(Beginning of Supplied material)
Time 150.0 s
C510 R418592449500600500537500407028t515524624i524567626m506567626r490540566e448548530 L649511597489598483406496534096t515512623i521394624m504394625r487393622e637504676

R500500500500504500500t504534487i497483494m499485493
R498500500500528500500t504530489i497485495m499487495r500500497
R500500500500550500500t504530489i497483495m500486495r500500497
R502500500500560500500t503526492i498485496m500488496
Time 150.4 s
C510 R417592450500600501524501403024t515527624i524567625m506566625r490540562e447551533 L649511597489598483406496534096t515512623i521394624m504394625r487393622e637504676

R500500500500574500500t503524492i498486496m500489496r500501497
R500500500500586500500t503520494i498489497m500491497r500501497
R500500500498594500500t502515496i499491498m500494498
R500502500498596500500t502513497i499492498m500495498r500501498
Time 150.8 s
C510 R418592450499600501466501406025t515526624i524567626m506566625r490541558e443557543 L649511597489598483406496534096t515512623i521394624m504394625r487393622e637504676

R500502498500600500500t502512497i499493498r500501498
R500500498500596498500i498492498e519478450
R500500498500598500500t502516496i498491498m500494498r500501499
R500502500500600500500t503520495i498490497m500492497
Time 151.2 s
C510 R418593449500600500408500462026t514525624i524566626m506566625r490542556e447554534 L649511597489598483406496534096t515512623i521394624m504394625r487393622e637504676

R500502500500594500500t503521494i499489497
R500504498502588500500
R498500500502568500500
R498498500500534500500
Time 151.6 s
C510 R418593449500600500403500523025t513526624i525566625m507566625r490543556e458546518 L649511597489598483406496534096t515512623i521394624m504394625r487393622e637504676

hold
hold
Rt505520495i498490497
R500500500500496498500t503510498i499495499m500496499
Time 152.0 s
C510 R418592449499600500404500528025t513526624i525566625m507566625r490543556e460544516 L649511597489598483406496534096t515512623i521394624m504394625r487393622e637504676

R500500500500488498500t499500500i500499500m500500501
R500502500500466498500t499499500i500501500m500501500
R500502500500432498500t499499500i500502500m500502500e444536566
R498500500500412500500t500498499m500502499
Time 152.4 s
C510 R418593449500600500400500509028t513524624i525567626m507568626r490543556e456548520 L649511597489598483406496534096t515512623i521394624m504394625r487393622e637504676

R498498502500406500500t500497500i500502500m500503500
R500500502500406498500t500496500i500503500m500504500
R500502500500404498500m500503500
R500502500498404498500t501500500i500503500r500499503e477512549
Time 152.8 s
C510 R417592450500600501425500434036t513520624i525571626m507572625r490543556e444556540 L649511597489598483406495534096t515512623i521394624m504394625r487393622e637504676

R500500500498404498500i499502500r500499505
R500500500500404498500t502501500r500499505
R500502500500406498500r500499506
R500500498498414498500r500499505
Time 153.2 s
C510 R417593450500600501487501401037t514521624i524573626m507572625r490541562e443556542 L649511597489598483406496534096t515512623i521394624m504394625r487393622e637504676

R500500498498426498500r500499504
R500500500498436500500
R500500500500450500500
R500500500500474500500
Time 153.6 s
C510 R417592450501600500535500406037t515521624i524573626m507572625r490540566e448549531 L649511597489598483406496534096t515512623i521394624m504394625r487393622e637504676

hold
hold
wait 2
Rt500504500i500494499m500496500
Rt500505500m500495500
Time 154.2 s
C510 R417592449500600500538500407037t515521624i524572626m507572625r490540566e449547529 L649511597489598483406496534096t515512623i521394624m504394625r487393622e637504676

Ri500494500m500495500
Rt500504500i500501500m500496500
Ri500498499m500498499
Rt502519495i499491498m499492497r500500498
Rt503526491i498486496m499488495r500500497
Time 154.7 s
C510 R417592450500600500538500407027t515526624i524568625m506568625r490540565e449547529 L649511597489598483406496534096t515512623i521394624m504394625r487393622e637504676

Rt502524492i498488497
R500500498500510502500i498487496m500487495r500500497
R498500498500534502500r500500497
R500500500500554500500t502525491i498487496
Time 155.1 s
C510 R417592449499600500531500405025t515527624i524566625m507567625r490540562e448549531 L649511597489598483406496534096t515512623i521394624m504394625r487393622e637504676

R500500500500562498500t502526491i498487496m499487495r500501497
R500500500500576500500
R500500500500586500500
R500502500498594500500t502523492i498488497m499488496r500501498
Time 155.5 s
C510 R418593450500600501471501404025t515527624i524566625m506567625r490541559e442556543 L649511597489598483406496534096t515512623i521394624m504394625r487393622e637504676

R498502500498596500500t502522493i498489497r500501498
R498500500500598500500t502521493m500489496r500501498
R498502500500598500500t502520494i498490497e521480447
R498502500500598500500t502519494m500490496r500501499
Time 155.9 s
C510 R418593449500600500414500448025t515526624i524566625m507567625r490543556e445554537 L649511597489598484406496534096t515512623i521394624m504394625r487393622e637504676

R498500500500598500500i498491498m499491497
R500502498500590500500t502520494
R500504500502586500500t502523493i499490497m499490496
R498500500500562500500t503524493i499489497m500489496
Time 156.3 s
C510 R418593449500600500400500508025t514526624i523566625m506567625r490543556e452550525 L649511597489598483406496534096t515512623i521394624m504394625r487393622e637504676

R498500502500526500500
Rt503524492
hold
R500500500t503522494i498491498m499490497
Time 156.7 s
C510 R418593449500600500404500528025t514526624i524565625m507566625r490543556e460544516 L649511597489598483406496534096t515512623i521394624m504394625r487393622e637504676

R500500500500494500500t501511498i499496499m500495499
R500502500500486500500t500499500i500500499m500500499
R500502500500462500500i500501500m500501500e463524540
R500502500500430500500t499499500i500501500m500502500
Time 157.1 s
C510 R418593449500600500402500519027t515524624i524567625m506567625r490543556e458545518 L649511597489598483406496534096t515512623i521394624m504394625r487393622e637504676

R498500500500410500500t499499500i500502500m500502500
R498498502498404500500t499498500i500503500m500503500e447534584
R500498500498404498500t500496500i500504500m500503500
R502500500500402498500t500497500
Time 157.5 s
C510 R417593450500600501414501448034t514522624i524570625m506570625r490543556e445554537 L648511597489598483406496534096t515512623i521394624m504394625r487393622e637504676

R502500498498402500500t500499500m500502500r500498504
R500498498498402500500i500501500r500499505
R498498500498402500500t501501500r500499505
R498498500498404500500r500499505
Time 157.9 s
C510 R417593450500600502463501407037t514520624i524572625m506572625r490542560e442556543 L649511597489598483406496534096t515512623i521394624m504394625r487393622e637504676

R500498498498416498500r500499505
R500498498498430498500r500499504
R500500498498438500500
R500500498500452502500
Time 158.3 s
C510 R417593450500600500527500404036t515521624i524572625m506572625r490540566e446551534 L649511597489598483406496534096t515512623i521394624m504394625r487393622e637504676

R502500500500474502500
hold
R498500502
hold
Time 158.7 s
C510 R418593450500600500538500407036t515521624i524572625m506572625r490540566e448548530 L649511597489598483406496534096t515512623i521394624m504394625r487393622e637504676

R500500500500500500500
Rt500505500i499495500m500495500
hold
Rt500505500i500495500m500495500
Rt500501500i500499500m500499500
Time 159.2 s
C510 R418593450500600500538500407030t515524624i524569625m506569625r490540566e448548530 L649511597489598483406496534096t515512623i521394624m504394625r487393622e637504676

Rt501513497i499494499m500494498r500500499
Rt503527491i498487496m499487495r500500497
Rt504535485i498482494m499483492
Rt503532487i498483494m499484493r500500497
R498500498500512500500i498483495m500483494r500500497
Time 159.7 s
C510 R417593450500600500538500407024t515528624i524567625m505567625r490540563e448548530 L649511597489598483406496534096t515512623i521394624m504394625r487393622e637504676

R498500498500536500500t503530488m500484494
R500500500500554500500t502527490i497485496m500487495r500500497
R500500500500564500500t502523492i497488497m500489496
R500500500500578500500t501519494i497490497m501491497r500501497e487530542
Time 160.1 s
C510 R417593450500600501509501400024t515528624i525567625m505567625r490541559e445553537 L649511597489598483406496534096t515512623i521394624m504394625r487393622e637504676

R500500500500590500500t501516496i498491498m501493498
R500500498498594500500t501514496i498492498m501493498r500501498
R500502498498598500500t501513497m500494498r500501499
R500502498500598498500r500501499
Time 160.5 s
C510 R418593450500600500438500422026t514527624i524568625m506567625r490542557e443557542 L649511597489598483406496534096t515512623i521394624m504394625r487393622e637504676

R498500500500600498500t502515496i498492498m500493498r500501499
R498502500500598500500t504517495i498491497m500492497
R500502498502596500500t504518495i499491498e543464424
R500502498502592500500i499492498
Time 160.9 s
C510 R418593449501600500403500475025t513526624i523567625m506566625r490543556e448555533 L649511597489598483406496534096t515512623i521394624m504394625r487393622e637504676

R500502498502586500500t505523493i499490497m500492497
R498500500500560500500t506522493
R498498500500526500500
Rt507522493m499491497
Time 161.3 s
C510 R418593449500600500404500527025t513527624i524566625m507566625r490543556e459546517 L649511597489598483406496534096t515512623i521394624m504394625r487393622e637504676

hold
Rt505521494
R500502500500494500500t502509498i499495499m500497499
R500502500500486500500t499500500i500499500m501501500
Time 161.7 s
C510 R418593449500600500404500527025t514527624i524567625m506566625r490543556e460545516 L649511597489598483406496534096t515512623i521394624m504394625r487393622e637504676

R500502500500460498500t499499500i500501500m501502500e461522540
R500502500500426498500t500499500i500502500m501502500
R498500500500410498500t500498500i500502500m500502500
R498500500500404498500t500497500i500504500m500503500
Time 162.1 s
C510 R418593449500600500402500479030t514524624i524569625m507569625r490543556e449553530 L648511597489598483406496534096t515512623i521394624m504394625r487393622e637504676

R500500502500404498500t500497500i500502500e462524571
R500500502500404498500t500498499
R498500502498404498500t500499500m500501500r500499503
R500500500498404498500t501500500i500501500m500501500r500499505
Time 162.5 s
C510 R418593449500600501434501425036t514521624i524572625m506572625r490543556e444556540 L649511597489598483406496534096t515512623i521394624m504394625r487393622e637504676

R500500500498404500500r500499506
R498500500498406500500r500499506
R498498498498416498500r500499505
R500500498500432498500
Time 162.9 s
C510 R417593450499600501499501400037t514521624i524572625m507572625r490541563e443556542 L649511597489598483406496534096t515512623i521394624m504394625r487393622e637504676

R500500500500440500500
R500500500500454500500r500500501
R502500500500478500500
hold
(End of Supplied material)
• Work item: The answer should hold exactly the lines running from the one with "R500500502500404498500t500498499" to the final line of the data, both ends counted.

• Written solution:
R500500502500404498500t500498499
R498500502498404498500t500499500m500501500r500499503
R500500500498404498500t501500500i500501500m500501500r500499505
Time 162.5 s
C510 R418593449500600501434501425036t514521624i524572625m506572625r490543556e444556540 L649511597489598483406496534096t515512623i521394624m504394625r487393622e637504676

R500500500498404500500r500499506
R498500500498406500500r500499506
R498498498498416498500r500499505
R500500498500432498500
Time 162.9 s
C510 R417593450499600501499501400037t514521624i524572625m507572625r490541563e443556542 L649511597489598483406496534096t515512623i521394624m504394625r487393622e637504676

R500500500500440500500
R500500500500454500500r500500501
R502500500500478500500
hold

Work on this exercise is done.